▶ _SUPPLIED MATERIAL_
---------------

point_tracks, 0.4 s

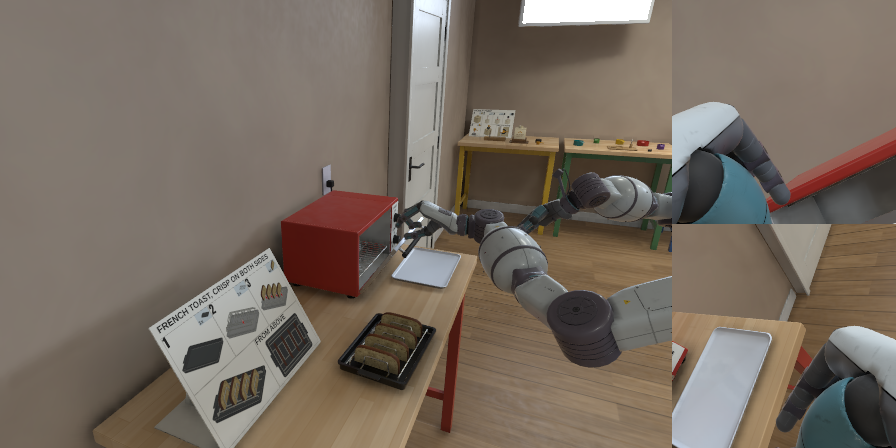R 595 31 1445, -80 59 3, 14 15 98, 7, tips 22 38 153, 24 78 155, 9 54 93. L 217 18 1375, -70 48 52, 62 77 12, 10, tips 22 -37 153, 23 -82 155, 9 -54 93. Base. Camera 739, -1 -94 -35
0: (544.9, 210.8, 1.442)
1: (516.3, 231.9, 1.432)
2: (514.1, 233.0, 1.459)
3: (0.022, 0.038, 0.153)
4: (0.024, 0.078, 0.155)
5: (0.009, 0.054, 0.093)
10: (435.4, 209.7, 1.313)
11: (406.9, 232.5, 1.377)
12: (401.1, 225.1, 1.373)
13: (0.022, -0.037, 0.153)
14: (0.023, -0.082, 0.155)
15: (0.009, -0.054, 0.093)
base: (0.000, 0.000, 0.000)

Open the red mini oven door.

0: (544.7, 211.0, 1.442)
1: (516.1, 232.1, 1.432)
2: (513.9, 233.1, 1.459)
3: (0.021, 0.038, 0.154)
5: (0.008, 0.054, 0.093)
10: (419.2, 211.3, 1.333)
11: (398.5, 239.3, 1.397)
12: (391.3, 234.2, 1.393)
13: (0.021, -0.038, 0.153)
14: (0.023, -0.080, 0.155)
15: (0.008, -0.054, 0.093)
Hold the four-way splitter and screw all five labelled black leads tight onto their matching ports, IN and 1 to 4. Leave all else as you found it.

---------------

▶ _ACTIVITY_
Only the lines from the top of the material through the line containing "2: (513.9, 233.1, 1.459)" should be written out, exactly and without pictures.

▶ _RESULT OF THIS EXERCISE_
point_tracks, 0.4 s

R 595 31 1445, -80 59 3, 14 15 98, 7, tips 22 38 153, 24 78 155, 9 54 93. L 217 18 1375, -70 48 52, 62 77 12, 10, tips 22 -37 153, 23 -82 155, 9 -54 93. Base. Camera 739, -1 -94 -35
0: (544.9, 210.8, 1.442)
1: (516.3, 231.9, 1.432)
2: (514.1, 233.0, 1.459)
3: (0.022, 0.038, 0.153)
4: (0.024, 0.078, 0.155)
5: (0.009, 0.054, 0.093)
10: (435.4, 209.7, 1.313)
11: (406.9, 232.5, 1.377)
12: (401.1, 225.1, 1.373)
13: (0.022, -0.037, 0.153)
14: (0.023, -0.082, 0.155)
15: (0.009, -0.054, 0.093)
base: (0.000, 0.000, 0.000)

Open the red mini oven door.

0: (544.7, 211.0, 1.442)
1: (516.1, 232.1, 1.432)
2: (513.9, 233.1, 1.459)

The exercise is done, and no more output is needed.